That may be true, but from what I've seen (see my first post), TC is not slow, when it's creating checksums, only when it's checking them - in some cases, it is several orders of magnitude slower. And this is, what the OP was complaining about.
Windows 7 Pro x64, Windows 10 Pro x64
User avatar
MarcinW
Power Member
Power Member
Posts: 852
Joined: 2012-01-23, 15:58 UTC
Location: Poland

Post by *MarcinW »

I suppose that the partial cause of the problem is a listbox itself. Listboxes are known to be very slow when adding many lines. Adding a new line consumes more time than adding a previous one.

Moreover, updating a progress bar or a window caption for each file - when processing many small files - may be the most time-consuming part of the task.

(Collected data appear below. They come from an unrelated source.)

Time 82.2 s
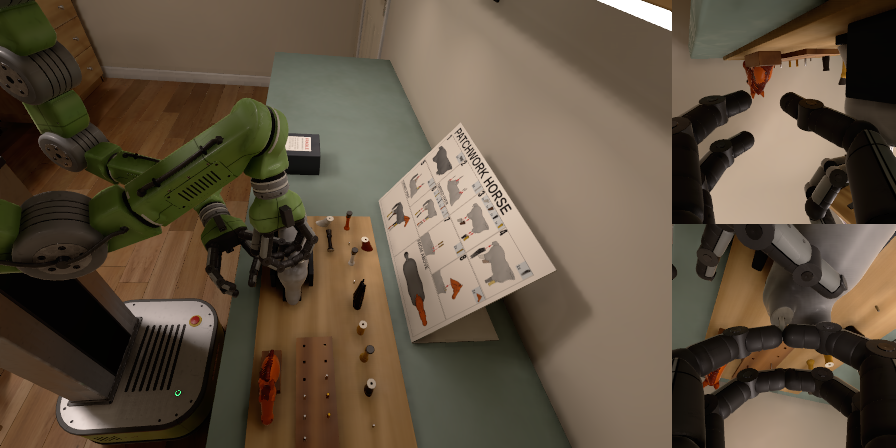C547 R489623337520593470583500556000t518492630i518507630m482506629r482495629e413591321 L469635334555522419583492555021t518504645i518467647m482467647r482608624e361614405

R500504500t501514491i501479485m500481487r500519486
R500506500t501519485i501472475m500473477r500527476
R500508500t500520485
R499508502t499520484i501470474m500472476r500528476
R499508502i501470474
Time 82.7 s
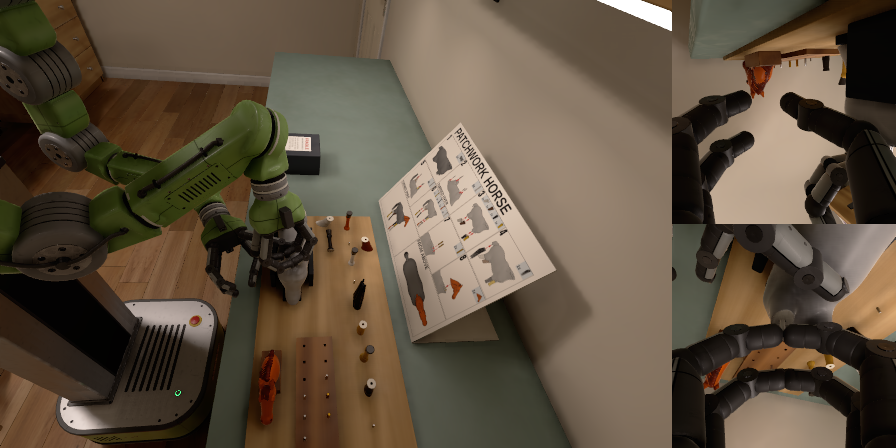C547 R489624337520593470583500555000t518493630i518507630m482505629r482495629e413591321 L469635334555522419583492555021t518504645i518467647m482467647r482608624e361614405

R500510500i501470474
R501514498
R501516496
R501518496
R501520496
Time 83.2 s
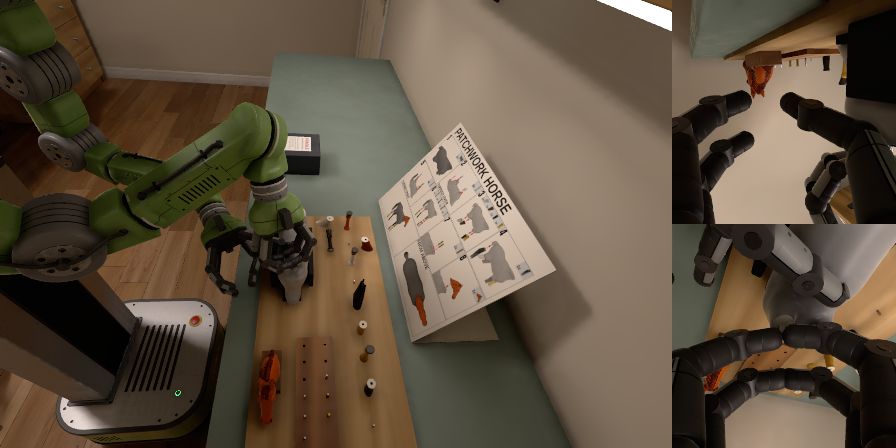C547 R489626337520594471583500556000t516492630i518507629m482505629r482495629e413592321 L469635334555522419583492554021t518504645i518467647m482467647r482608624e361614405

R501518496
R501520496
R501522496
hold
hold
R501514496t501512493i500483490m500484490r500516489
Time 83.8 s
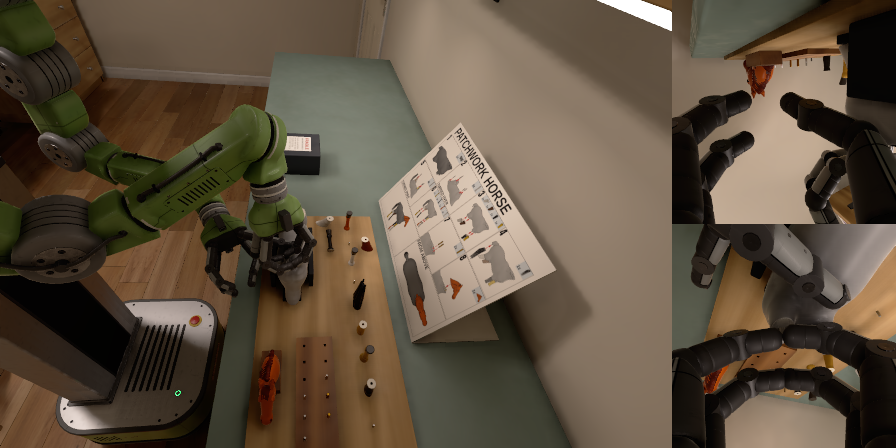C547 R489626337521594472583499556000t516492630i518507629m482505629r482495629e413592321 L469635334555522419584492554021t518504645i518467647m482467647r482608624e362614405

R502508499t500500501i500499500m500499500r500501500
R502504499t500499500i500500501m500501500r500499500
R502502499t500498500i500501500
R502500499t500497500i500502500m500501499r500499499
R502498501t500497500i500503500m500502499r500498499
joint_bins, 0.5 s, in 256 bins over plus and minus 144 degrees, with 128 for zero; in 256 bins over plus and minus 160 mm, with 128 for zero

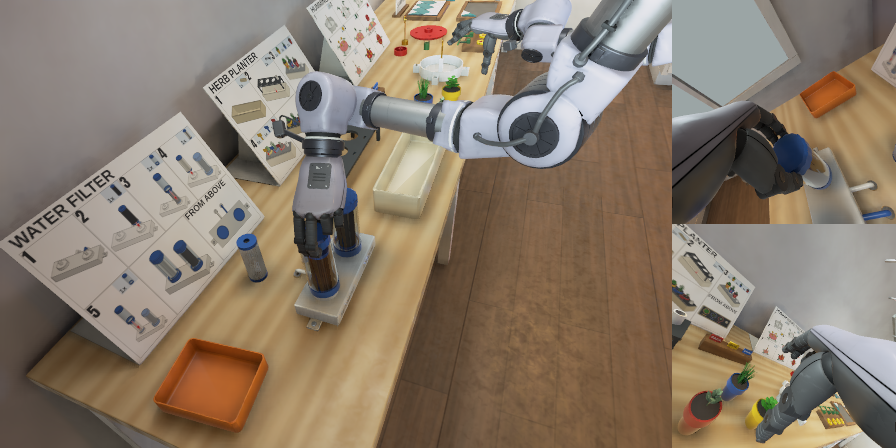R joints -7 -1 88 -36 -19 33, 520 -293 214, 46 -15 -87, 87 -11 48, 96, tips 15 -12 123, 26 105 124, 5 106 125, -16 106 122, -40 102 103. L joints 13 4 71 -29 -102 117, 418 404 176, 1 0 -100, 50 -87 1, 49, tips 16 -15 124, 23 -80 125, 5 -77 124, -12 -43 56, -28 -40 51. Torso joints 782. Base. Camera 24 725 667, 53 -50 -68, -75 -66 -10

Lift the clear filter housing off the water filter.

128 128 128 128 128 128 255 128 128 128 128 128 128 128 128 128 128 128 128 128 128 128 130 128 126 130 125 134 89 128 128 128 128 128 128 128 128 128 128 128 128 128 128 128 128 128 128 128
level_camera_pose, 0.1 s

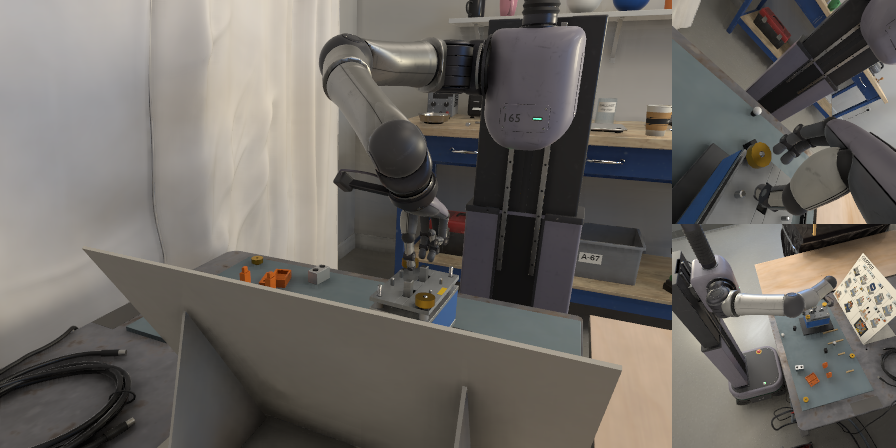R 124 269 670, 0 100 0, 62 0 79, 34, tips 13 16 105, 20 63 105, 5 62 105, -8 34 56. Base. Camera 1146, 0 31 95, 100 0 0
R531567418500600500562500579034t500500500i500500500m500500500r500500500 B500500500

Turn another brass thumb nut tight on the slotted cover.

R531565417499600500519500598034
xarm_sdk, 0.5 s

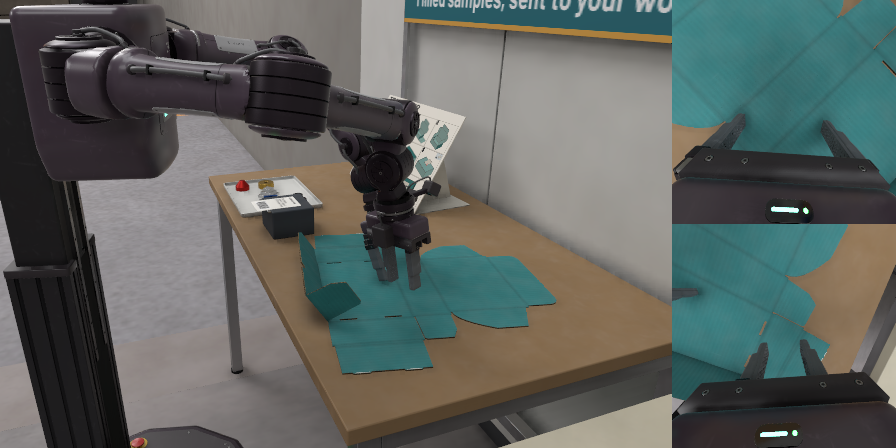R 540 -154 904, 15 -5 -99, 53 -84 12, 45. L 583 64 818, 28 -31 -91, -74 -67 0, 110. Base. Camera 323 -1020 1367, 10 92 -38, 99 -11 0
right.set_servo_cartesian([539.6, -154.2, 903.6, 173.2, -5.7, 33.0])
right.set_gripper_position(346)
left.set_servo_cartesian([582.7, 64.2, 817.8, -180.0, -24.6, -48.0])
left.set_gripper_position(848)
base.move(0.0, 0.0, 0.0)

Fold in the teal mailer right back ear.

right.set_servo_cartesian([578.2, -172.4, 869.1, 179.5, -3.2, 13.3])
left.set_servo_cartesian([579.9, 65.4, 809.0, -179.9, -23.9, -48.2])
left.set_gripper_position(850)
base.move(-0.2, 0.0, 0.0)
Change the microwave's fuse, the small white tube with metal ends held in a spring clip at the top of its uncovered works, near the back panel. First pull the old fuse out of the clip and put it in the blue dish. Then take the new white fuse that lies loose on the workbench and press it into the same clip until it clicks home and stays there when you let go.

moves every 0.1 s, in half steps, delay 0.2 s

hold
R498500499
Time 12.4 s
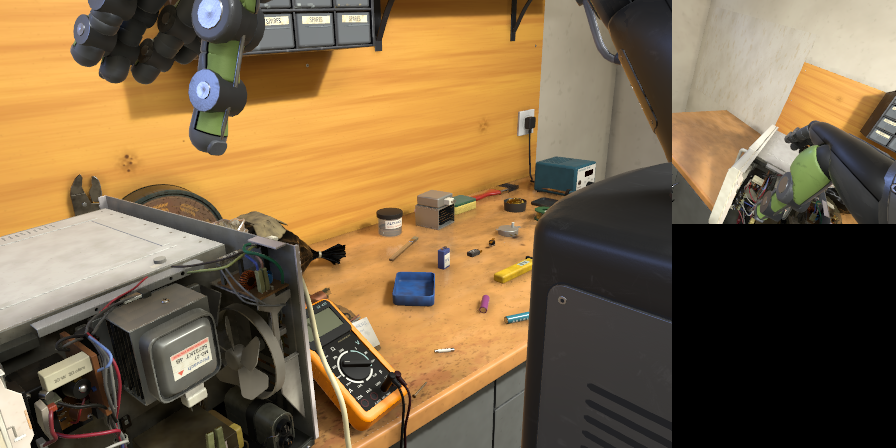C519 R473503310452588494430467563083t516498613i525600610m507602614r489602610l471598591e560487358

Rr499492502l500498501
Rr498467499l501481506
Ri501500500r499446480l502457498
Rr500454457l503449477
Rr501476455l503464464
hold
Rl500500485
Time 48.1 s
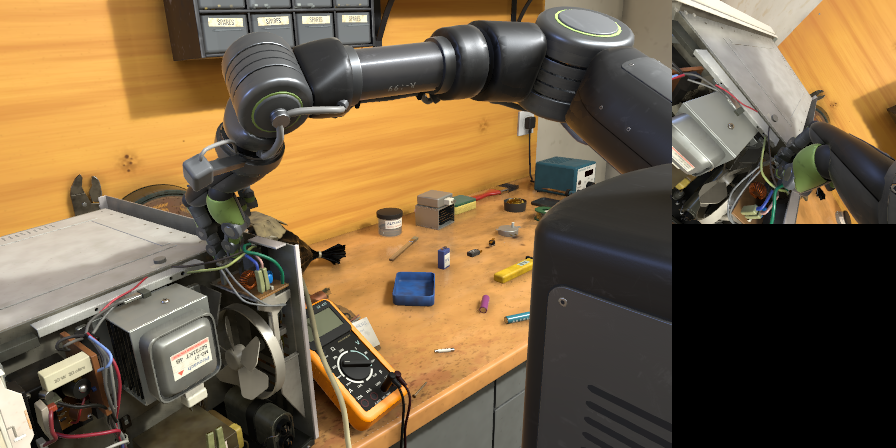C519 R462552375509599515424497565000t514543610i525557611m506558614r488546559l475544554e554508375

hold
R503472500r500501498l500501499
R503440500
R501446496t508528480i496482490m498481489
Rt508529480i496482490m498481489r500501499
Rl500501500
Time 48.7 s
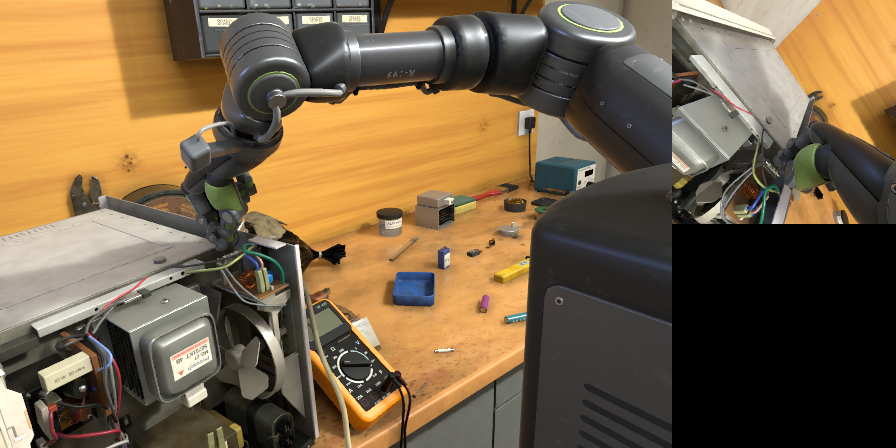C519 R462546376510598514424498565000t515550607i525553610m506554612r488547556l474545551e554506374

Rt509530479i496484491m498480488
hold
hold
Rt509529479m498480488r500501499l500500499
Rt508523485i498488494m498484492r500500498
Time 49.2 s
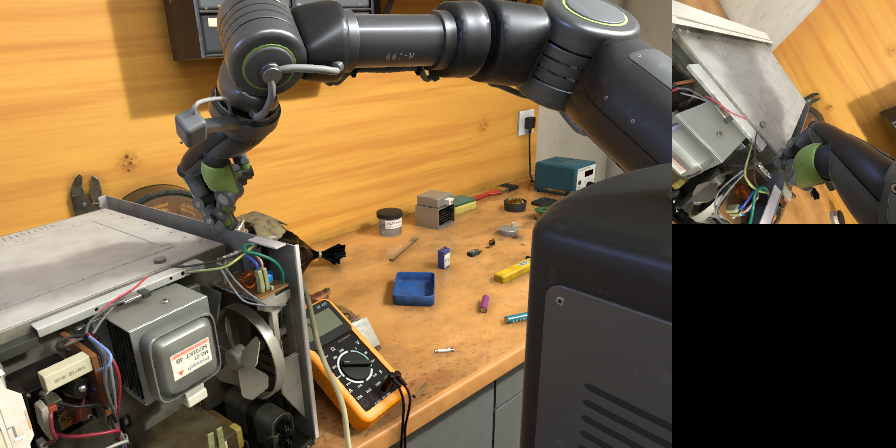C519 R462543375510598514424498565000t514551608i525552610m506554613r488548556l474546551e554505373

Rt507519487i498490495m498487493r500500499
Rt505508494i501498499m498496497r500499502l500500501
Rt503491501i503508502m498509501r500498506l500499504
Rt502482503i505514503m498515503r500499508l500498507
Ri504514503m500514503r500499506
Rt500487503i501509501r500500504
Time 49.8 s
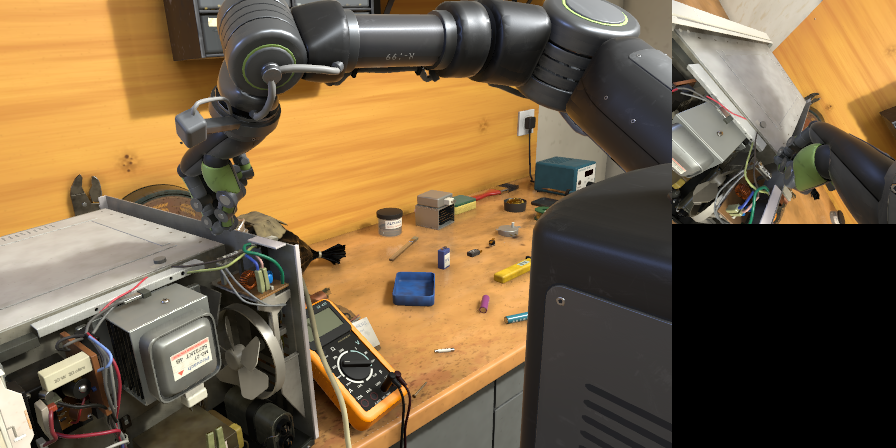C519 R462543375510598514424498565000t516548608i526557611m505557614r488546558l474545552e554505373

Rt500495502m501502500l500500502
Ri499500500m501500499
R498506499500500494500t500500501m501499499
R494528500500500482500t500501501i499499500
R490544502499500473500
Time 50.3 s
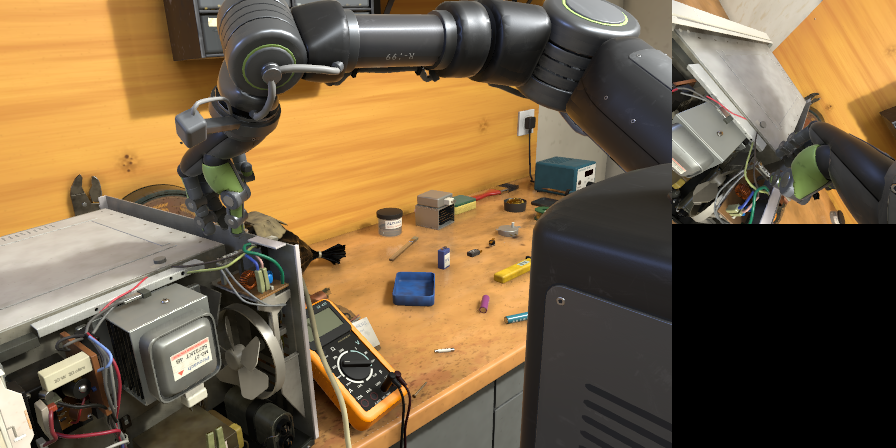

So I use the GetTickCount function and update a progress information in 100 ms intervals:

Code: Select all

UpdateCounter:=0;

for I:=0 to FilesToProcess-1 do
begin

  ...

  if (GetTickCount-UpdateCounter >= 100) or (UpdateCounter = 0) or (I = FilesToProcess-1) or AbortedByUser then
  begin

    // update window caption, progress bar etc.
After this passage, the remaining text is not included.